Al comienzo del Post me preguntaba cua sería el charco? Desde Mexico, America Central?
Aquí ´´cruzar el charco¨ se le dice a venir de Uruguay a Argentina, o viceversa
Ese charco pues que es Internacional!!
A mi, me ha sucedido situaciones similares dentro de Argentina.
Estos encuentros me han hecho pensar, creer en las personas. Me han sucedido en diferentes momentos de mi vida, el primero recuerdo hace ya siete u ocho años por Chat, finalmente una amiga del interior se viene por motivos personales unos dias a Buenos Aires, en aquella época teníamos coche, así que la dejo a mi mujer en el trabajo y a las 8 a.m. la estaba esperando a nuestra amiga Marian en la terminar de Omnibus.
Recuerdo que pensé: Que cuernos estoy haciendo acá? Que raro que es esto…
Cuando llego el micro atrasado, bajo Marian y fue como tu bien describes, que te conoces desde siempre, que tienes ganas de dar ese abrazo, que todo esta bien, o mejor aún.
Para cuando tu publicas este post, Marcela, mi mujer – Irlanda es su Nick en Internet – y yo, estabamos en la Provincia de Córdoba, parando en la casa de una amiga bloguera, a la que conoci por la Blogosfera, no antes.

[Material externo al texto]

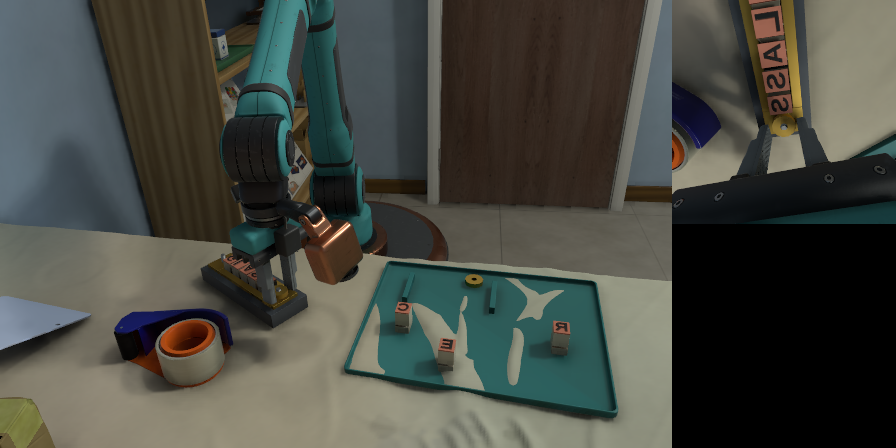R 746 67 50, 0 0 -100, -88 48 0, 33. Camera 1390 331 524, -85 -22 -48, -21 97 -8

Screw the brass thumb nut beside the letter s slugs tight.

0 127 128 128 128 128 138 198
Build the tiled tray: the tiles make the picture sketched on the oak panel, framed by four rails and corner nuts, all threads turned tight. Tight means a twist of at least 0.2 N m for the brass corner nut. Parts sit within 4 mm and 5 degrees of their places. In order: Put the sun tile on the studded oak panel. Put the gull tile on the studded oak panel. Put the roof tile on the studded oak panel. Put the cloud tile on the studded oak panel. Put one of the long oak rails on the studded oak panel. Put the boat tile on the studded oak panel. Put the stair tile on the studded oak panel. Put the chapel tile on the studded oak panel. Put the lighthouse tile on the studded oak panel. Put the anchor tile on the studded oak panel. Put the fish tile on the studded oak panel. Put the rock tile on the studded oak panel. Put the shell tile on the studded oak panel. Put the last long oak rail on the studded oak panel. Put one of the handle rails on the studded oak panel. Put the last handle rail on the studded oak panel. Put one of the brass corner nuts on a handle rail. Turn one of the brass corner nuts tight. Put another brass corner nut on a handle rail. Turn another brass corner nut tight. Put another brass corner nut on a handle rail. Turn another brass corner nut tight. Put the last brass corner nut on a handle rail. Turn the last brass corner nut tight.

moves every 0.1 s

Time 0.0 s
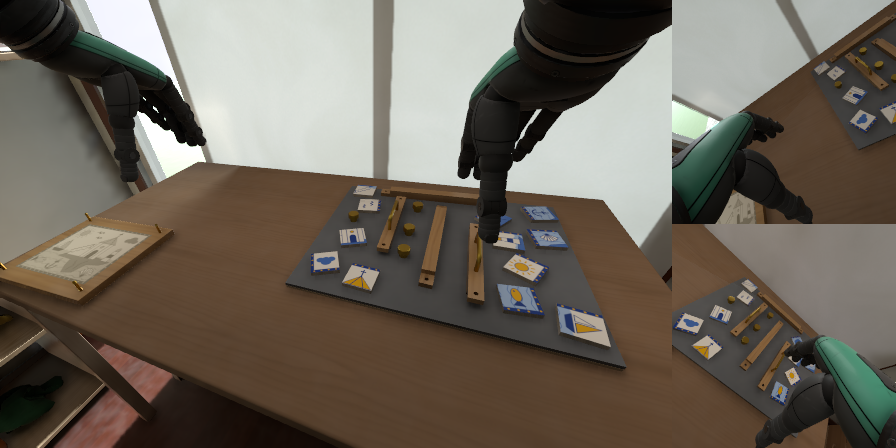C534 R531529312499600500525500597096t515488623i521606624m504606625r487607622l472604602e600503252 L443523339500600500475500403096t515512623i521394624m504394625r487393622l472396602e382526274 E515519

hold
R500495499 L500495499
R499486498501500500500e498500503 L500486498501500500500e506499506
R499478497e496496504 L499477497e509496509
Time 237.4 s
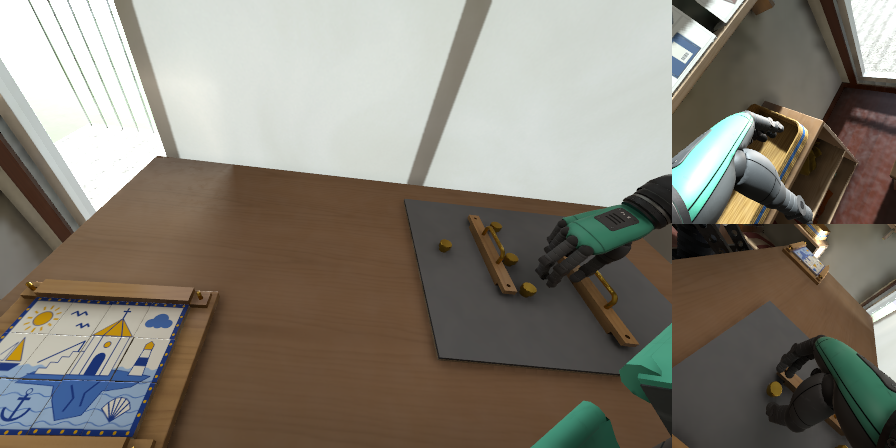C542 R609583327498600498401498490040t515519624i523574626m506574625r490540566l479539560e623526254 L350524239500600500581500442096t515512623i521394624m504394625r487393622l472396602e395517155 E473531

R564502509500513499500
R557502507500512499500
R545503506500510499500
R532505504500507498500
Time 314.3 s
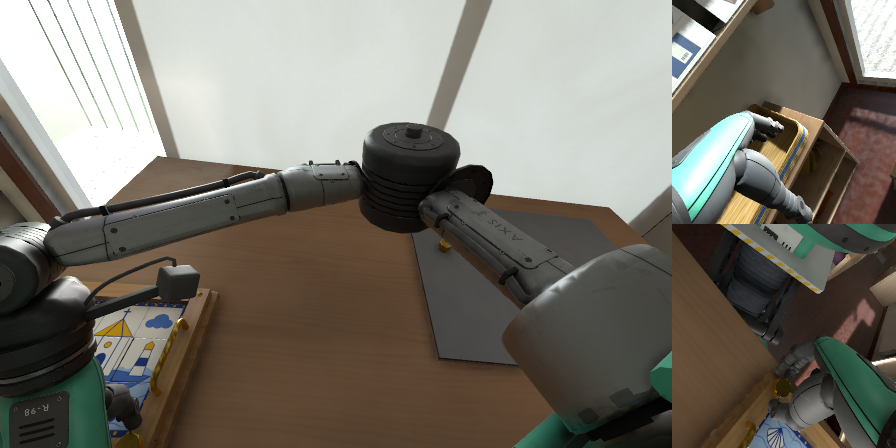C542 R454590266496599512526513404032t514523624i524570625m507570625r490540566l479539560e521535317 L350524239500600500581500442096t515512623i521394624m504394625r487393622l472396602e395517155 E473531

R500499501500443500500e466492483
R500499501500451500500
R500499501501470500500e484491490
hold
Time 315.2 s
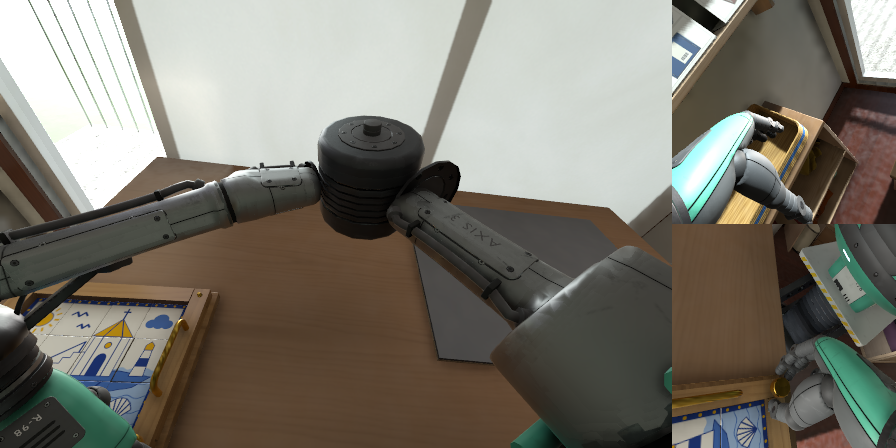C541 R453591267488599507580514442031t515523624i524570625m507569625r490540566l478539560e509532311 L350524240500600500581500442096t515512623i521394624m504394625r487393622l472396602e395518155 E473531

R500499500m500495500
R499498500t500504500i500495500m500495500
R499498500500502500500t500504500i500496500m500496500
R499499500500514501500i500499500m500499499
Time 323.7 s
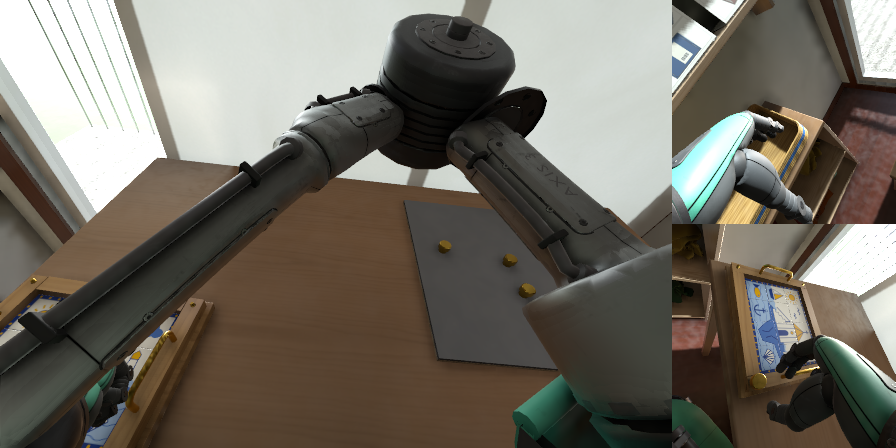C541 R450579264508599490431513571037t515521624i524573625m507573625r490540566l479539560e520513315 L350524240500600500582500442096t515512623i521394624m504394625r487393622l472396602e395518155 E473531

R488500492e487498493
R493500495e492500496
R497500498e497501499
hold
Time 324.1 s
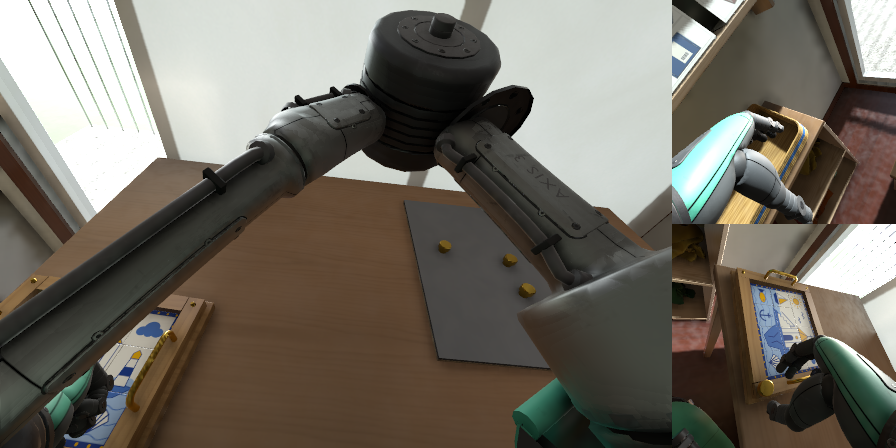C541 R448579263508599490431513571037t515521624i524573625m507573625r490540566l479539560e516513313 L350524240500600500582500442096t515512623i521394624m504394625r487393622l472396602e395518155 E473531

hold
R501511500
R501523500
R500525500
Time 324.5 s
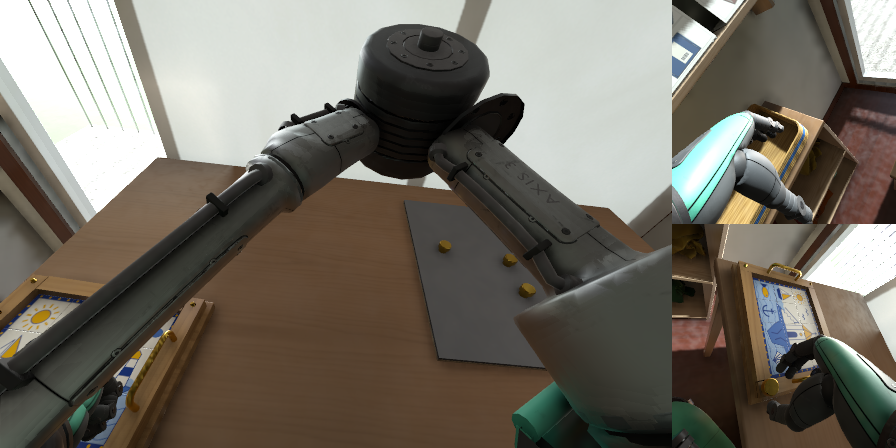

Luego nos encontramos hará un mes con Carolina y flia. de República Dominicana, que conocí tambien a travez de los Blogs, y así…
Por ello entiendo lo que escribes cuando te refieres a lo que sientes, al ver a las personas; supongo estos entimientos se deben potenciar mucho cuando se trata de compañeros de lucha, de caminos dificiles.
Gracias por invitarme a compartir estos momentos vividos!
Un abrazo
Marcial
septiembre 24th, 2008 at 6:40 pm
Gracias, Marcial, me encanta compartirla.